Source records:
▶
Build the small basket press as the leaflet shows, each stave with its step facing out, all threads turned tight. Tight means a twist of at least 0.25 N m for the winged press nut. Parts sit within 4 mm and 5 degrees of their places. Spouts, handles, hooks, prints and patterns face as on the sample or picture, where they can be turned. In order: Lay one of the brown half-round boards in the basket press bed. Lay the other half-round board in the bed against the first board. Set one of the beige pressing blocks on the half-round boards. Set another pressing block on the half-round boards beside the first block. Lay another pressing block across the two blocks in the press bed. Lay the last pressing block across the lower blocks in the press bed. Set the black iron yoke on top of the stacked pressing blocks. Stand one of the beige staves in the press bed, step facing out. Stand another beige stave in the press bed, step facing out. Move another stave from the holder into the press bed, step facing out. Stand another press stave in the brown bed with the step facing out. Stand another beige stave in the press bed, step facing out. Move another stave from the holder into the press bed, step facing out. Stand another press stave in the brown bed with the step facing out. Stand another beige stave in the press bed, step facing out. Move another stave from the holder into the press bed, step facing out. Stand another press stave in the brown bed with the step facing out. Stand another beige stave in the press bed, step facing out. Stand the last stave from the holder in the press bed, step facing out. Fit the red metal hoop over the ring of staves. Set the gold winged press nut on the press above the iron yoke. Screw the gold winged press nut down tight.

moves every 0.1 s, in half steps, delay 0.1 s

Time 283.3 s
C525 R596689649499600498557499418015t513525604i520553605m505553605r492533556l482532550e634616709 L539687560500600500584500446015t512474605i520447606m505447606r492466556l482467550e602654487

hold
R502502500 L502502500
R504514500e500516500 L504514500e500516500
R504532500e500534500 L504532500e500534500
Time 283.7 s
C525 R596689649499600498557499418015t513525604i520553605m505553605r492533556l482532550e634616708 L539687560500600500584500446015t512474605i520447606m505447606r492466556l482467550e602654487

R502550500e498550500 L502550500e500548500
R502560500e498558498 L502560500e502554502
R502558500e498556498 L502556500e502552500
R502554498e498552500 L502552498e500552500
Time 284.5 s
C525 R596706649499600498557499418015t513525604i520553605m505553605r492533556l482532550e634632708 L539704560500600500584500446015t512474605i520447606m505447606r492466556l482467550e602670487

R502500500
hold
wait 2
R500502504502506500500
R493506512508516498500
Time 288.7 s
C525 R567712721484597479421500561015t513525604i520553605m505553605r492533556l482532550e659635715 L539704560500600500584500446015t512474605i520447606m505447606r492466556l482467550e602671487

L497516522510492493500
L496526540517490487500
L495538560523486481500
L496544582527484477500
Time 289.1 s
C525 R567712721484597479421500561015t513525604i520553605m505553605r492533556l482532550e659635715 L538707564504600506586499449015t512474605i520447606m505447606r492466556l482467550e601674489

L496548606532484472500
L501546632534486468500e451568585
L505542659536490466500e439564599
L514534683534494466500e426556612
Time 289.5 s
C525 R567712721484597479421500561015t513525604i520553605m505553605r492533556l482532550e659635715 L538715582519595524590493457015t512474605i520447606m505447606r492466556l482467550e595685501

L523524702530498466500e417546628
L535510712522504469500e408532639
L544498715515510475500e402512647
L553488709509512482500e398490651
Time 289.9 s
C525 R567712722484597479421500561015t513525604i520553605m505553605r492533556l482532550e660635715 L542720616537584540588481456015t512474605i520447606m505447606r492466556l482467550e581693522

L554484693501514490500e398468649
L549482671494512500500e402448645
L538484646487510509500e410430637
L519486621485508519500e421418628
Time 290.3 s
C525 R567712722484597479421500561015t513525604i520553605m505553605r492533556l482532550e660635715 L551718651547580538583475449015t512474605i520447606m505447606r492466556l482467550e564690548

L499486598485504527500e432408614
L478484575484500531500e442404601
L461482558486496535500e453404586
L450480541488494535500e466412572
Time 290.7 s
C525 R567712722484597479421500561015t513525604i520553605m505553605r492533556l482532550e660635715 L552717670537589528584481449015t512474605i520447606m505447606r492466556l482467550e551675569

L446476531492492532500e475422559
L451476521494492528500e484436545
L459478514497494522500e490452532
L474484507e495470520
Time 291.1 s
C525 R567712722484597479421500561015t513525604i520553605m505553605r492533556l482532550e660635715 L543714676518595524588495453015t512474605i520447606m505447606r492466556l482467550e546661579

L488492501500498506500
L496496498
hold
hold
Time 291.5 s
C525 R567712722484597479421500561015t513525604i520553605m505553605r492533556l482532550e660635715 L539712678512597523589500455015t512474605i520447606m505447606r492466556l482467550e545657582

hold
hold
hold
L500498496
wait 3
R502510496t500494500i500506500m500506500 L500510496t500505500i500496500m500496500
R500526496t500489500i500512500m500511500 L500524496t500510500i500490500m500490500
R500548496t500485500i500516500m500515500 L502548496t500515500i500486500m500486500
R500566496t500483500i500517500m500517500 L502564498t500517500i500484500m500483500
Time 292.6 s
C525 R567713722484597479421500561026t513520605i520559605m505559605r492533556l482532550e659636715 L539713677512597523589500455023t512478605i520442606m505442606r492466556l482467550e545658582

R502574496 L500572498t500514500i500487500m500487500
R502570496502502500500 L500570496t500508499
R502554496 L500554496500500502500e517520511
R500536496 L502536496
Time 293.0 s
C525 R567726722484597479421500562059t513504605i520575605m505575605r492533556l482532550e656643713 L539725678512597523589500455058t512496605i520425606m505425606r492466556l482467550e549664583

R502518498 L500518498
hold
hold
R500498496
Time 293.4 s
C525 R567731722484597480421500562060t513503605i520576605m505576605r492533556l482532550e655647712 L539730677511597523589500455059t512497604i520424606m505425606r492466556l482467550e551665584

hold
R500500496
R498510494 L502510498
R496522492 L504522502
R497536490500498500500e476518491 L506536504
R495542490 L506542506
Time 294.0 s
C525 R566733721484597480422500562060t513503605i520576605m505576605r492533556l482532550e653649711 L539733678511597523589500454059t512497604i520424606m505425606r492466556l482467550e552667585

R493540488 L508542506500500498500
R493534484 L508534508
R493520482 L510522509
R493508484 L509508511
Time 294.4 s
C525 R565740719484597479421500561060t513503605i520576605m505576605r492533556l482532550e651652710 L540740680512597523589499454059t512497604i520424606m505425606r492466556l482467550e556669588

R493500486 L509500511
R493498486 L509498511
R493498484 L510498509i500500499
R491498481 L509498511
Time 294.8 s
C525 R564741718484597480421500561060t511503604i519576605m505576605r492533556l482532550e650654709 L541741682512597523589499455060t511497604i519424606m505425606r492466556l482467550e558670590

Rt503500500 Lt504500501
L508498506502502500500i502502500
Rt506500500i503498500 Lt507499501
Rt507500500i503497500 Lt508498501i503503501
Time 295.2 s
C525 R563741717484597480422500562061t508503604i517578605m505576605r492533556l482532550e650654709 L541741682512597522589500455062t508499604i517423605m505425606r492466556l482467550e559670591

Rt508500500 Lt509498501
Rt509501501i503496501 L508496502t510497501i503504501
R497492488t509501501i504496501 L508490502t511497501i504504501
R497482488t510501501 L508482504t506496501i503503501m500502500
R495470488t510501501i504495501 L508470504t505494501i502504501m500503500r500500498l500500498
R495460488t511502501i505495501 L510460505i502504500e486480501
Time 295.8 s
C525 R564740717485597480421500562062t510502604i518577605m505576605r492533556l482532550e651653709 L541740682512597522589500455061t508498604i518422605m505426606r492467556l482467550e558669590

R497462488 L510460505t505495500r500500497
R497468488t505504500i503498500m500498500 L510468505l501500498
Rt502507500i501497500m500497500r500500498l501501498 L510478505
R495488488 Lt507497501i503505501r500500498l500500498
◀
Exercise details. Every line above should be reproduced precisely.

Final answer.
Build the small basket press as the leaflet shows, each stave with its step facing out, all threads turned tight. Tight means a twist of at least 0.25 N m for the winged press nut. Parts sit within 4 mm and 5 degrees of their places. Spouts, handles, hooks, prints and patterns face as on the sample or picture, where they can be turned. In order: Lay one of the brown half-round boards in the basket press bed. Lay the other half-round board in the bed against the first board. Set one of the beige pressing blocks on the half-round boards. Set another pressing block on the half-round boards beside the first block. Lay another pressing block across the two blocks in the press bed. Lay the last pressing block across the lower blocks in the press bed. Set the black iron yoke on top of the stacked pressing blocks. Stand one of the beige staves in the press bed, step facing out. Stand another beige stave in the press bed, step facing out. Move another stave from the holder into the press bed, step facing out. Stand another press stave in the brown bed with the step facing out. Stand another beige stave in the press bed, step facing out. Move another stave from the holder into the press bed, step facing out. Stand another press stave in the brown bed with the step facing out. Stand another beige stave in the press bed, step facing out. Move another stave from the holder into the press bed, step facing out. Stand another press stave in the brown bed with the step facing out. Stand another beige stave in the press bed, step facing out. Stand the last stave from the holder in the press bed, step facing out. Fit the red metal hoop over the ring of staves. Set the gold winged press nut on the press above the iron yoke. Screw the gold winged press nut down tight.

moves every 0.1 s, in half steps, delay 0.1 s

Time 283.3 s
C525 R596689649499600498557499418015t513525604i520553605m505553605r492533556l482532550e634616709 L539687560500600500584500446015t512474605i520447606m505447606r492466556l482467550e602654487

hold
R502502500 L502502500
R504514500e500516500 L504514500e500516500
R504532500e500534500 L504532500e500534500
Time 283.7 s
C525 R596689649499600498557499418015t513525604i520553605m505553605r492533556l482532550e634616708 L539687560500600500584500446015t512474605i520447606m505447606r492466556l482467550e602654487

R502550500e498550500 L502550500e500548500
R502560500e498558498 L502560500e502554502
R502558500e498556498 L502556500e502552500
R502554498e498552500 L502552498e500552500
Time 284.5 s
C525 R596706649499600498557499418015t513525604i520553605m505553605r492533556l482532550e634632708 L539704560500600500584500446015t512474605i520447606m505447606r492466556l482467550e602670487

R502500500
hold
wait 2
R500502504502506500500
R493506512508516498500
Time 288.7 s
C525 R567712721484597479421500561015t513525604i520553605m505553605r492533556l482532550e659635715 L539704560500600500584500446015t512474605i520447606m505447606r492466556l482467550e602671487

L497516522510492493500
L496526540517490487500
L495538560523486481500
L496544582527484477500
Time 289.1 s
C525 R567712721484597479421500561015t513525604i520553605m505553605r492533556l482532550e659635715 L538707564504600506586499449015t512474605i520447606m505447606r492466556l482467550e601674489

L496548606532484472500
L501546632534486468500e451568585
L505542659536490466500e439564599
L514534683534494466500e426556612
Time 289.5 s
C525 R567712721484597479421500561015t513525604i520553605m505553605r492533556l482532550e659635715 L538715582519595524590493457015t512474605i520447606m505447606r492466556l482467550e595685501

L523524702530498466500e417546628
L535510712522504469500e408532639
L544498715515510475500e402512647
L553488709509512482500e398490651
Time 289.9 s
C525 R567712722484597479421500561015t513525604i520553605m505553605r492533556l482532550e660635715 L542720616537584540588481456015t512474605i520447606m505447606r492466556l482467550e581693522

L554484693501514490500e398468649
L549482671494512500500e402448645
L538484646487510509500e410430637
L519486621485508519500e421418628
Time 290.3 s
C525 R567712722484597479421500561015t513525604i520553605m505553605r492533556l482532550e660635715 L551718651547580538583475449015t512474605i520447606m505447606r492466556l482467550e564690548

L499486598485504527500e432408614
L478484575484500531500e442404601
L461482558486496535500e453404586
L450480541488494535500e466412572
Time 290.7 s
C525 R567712722484597479421500561015t513525604i520553605m505553605r492533556l482532550e660635715 L552717670537589528584481449015t512474605i520447606m505447606r492466556l482467550e551675569

L446476531492492532500e475422559
L451476521494492528500e484436545
L459478514497494522500e490452532
L474484507e495470520
Time 291.1 s
C525 R567712722484597479421500561015t513525604i520553605m505553605r492533556l482532550e660635715 L543714676518595524588495453015t512474605i520447606m505447606r492466556l482467550e546661579

L488492501500498506500
L496496498
hold
hold
Time 291.5 s
C525 R567712722484597479421500561015t513525604i520553605m505553605r492533556l482532550e660635715 L539712678512597523589500455015t512474605i520447606m505447606r492466556l482467550e545657582

hold
hold
hold
L500498496
wait 3
R502510496t500494500i500506500m500506500 L500510496t500505500i500496500m500496500
R500526496t500489500i500512500m500511500 L500524496t500510500i500490500m500490500
R500548496t500485500i500516500m500515500 L502548496t500515500i500486500m500486500
R500566496t500483500i500517500m500517500 L502564498t500517500i500484500m500483500
Time 292.6 s
C525 R567713722484597479421500561026t513520605i520559605m505559605r492533556l482532550e659636715 L539713677512597523589500455023t512478605i520442606m505442606r492466556l482467550e545658582

R502574496 L500572498t500514500i500487500m500487500
R502570496502502500500 L500570496t500508499
R502554496 L500554496500500502500e517520511
R500536496 L502536496
Time 293.0 s
C525 R567726722484597479421500562059t513504605i520575605m505575605r492533556l482532550e656643713 L539725678512597523589500455058t512496605i520425606m505425606r492466556l482467550e549664583

R502518498 L500518498
hold
hold
R500498496
Time 293.4 s
C525 R567731722484597480421500562060t513503605i520576605m505576605r492533556l482532550e655647712 L539730677511597523589500455059t512497604i520424606m505425606r492466556l482467550e551665584

hold
R500500496
R498510494 L502510498
R496522492 L504522502
R497536490500498500500e476518491 L506536504
R495542490 L506542506
Time 294.0 s
C525 R566733721484597480422500562060t513503605i520576605m505576605r492533556l482532550e653649711 L539733678511597523589500454059t512497604i520424606m505425606r492466556l482467550e552667585

R493540488 L508542506500500498500
R493534484 L508534508
R493520482 L510522509
R493508484 L509508511
Time 294.4 s
C525 R565740719484597479421500561060t513503605i520576605m505576605r492533556l482532550e651652710 L540740680512597523589499454059t512497604i520424606m505425606r492466556l482467550e556669588

R493500486 L509500511
R493498486 L509498511
R493498484 L510498509i500500499
R491498481 L509498511
Time 294.8 s
C525 R564741718484597480421500561060t511503604i519576605m505576605r492533556l482532550e650654709 L541741682512597523589499455060t511497604i519424606m505425606r492466556l482467550e558670590

Rt503500500 Lt504500501
L508498506502502500500i502502500
Rt506500500i503498500 Lt507499501
Rt507500500i503497500 Lt508498501i503503501
Time 295.2 s
C525 R563741717484597480422500562061t508503604i517578605m505576605r492533556l482532550e650654709 L541741682512597522589500455062t508499604i517423605m505425606r492466556l482467550e559670591

Rt508500500 Lt509498501
Rt509501501i503496501 L508496502t510497501i503504501
R497492488t509501501i504496501 L508490502t511497501i504504501
R497482488t510501501 L508482504t506496501i503503501m500502500
R495470488t510501501i504495501 L508470504t505494501i502504501m500503500r500500498l500500498
R495460488t511502501i505495501 L510460505i502504500e486480501
Time 295.8 s
C525 R564740717485597480421500562062t510502604i518577605m505576605r492533556l482532550e651653709 L541740682512597522589500455061t508498604i518422605m505426606r492467556l482467550e558669590

R497462488 L510460505t505495500r500500497
R497468488t505504500i503498500m500498500 L510468505l501500498
Rt502507500i501497500m500497500r500500498l501501498 L510478505
R495488488 Lt507497501i503505501r500500498l500500498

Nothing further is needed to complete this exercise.